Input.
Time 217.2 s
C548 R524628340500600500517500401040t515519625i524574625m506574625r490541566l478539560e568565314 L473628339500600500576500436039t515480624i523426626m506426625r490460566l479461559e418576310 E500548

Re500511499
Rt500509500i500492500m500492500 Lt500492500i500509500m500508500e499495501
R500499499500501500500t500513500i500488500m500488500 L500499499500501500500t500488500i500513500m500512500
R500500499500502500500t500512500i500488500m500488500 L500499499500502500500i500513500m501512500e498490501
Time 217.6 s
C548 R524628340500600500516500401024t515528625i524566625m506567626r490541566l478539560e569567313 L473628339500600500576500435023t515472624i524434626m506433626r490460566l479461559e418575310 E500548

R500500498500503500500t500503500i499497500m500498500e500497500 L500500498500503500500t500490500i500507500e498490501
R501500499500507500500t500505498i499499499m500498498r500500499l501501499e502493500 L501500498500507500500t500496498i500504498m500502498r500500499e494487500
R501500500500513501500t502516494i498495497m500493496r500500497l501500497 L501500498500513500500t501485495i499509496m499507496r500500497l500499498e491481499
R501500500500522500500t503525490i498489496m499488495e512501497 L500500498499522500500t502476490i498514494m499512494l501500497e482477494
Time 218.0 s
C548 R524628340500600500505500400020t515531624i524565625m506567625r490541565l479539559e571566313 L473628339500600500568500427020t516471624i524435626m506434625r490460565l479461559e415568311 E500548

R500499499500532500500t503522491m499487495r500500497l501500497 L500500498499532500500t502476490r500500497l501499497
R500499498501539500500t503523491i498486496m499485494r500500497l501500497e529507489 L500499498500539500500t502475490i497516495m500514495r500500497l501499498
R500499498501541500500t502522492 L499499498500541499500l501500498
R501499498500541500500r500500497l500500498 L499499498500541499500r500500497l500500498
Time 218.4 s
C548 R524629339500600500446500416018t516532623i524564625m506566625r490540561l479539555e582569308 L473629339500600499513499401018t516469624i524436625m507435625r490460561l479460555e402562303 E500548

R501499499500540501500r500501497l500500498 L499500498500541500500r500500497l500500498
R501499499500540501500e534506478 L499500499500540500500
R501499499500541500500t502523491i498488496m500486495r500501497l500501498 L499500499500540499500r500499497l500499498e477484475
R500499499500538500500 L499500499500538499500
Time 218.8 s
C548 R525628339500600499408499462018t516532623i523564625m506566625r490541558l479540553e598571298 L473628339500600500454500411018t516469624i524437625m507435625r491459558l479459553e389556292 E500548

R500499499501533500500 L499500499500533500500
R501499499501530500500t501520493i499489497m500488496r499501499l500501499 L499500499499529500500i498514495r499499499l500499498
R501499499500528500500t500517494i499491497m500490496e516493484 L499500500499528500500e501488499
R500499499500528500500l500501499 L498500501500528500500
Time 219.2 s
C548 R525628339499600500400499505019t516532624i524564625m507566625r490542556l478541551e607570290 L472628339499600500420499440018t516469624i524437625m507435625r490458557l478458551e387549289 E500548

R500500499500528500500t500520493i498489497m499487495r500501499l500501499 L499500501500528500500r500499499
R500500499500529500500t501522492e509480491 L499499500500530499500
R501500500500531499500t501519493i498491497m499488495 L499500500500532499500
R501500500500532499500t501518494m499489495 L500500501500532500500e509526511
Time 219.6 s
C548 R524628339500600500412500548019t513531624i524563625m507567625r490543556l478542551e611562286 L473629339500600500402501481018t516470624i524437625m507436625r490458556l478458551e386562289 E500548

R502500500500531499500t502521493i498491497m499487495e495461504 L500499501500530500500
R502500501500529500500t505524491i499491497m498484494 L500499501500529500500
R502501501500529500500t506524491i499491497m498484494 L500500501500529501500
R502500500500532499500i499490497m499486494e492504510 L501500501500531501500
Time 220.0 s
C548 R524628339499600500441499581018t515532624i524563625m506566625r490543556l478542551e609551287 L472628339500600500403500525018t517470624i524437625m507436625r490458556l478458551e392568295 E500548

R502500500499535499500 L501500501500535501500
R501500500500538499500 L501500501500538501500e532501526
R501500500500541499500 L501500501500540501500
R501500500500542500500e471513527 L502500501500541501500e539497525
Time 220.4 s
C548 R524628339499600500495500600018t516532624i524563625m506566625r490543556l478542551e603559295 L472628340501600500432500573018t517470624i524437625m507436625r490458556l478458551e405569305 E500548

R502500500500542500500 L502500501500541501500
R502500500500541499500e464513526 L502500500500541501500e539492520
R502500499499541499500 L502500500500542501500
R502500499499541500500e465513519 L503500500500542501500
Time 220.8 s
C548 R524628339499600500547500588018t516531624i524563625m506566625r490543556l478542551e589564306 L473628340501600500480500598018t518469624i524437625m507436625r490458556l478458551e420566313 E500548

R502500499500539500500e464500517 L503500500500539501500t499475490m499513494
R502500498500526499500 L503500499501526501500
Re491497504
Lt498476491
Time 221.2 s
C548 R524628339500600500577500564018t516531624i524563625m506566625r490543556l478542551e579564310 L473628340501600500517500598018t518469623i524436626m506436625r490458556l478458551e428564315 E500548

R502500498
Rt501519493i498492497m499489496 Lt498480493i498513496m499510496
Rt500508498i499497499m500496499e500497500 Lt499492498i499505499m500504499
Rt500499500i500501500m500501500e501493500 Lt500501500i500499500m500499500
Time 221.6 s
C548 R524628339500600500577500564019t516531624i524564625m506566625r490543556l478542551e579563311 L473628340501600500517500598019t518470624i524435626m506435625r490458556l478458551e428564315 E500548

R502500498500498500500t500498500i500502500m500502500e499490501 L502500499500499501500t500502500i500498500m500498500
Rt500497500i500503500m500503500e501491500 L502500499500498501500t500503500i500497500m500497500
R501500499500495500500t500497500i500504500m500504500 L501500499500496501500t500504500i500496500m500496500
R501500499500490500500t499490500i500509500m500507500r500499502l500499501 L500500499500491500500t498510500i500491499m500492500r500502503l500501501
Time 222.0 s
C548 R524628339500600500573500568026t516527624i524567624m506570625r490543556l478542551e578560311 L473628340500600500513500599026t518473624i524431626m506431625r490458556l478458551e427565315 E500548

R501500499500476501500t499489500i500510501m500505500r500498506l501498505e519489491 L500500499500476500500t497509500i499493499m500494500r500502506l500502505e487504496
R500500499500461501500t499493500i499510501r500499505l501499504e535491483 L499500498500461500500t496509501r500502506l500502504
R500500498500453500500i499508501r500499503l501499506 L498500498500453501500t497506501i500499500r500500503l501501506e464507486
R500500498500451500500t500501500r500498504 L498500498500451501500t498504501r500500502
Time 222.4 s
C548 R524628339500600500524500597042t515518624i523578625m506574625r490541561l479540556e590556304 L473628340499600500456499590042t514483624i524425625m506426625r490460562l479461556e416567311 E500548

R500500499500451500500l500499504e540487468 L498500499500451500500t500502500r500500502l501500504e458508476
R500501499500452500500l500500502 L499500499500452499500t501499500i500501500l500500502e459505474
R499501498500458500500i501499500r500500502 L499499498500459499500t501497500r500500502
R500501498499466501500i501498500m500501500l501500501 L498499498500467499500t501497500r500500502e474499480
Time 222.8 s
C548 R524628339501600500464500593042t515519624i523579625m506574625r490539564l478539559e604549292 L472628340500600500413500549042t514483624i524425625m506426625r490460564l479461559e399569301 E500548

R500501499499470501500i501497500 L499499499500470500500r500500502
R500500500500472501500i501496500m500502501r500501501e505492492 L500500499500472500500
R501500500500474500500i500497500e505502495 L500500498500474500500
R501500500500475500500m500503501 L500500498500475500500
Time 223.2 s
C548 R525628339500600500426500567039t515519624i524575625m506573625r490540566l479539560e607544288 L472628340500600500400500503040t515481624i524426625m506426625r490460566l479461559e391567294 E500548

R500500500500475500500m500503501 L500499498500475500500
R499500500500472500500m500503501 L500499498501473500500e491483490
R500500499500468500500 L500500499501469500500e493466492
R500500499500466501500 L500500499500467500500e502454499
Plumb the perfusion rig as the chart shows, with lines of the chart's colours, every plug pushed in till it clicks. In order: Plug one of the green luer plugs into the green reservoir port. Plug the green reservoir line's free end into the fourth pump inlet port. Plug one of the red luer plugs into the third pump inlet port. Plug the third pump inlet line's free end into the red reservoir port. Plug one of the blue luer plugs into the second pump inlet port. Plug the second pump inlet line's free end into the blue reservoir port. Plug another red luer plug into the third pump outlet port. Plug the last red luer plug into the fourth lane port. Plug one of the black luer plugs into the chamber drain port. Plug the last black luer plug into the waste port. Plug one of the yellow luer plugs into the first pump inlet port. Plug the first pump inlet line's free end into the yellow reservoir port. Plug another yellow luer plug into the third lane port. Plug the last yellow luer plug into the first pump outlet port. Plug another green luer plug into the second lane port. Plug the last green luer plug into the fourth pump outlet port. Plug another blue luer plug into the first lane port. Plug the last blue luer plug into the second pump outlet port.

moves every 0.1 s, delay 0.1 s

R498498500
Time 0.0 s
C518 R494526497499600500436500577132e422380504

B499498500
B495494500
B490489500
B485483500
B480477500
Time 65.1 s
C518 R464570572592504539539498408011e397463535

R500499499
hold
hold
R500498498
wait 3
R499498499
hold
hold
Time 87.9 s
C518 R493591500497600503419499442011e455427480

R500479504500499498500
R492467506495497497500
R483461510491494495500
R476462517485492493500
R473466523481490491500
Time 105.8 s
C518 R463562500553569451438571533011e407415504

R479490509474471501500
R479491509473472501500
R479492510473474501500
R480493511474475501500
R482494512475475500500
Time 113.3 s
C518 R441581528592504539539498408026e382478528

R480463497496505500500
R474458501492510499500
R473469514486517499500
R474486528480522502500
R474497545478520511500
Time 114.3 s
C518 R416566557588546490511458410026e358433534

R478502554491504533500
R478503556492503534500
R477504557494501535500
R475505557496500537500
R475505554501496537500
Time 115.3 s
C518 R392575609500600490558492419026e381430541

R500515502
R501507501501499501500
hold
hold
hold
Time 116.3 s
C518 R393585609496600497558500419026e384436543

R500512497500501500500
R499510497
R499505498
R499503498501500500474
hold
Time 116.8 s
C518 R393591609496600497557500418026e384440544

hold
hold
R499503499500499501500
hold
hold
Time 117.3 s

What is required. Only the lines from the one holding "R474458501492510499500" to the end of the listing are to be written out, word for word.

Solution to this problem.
R474458501492510499500
R473469514486517499500
R474486528480522502500
R474497545478520511500
Time 114.3 s
C518 R416566557588546490511458410026e358433534

R478502554491504533500
R478503556492503534500
R477504557494501535500
R475505557496500537500
R475505554501496537500
Time 115.3 s
C518 R392575609500600490558492419026e381430541

R500515502
R501507501501499501500
hold
hold
hold
Time 116.3 s
C518 R393585609496600497558500419026e384436543

R500512497500501500500
R499510497
R499505498
R499503498501500500474
hold
Time 116.8 s
C518 R393591609496600497557500418026e384440544

hold
hold
R499503499500499501500
hold
hold
Time 117.3 s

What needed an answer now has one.